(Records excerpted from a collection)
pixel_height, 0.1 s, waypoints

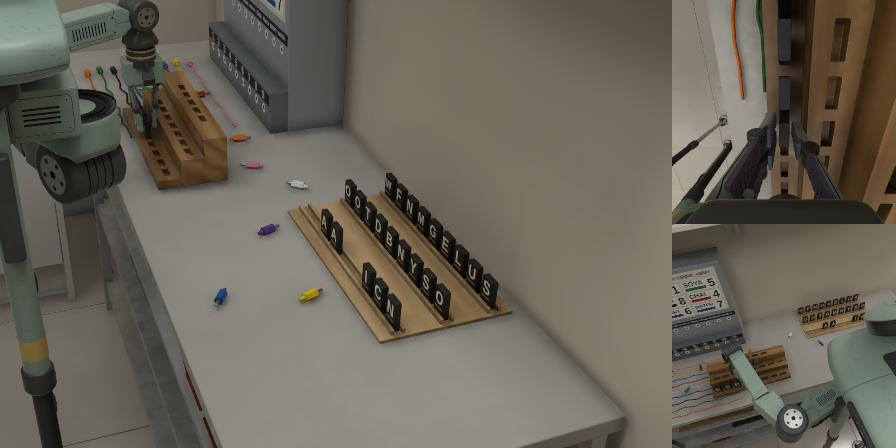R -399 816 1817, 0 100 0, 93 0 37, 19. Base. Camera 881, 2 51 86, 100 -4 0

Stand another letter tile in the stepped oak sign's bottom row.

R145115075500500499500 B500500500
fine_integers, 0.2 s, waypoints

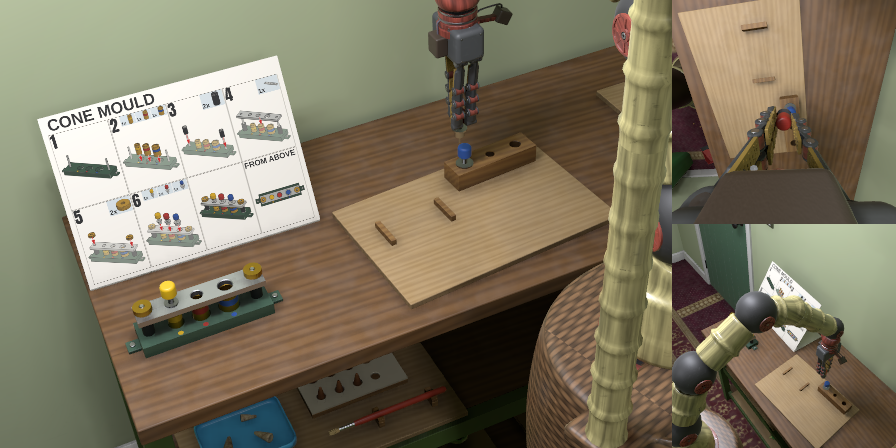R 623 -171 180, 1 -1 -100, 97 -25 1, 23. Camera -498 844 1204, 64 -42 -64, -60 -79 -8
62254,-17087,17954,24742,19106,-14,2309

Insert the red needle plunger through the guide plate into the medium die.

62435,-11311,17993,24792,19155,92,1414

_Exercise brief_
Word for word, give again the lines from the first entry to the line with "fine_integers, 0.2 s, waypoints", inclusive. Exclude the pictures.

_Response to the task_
pixel_height, 0.1 s, waypoints

R -399 816 1817, 0 100 0, 93 0 37, 19. Base. Camera 881, 2 51 86, 100 -4 0

Stand another letter tile in the stepped oak sign's bottom row.

R145115075500500499500 B500500500
fine_integers, 0.2 s, waypoints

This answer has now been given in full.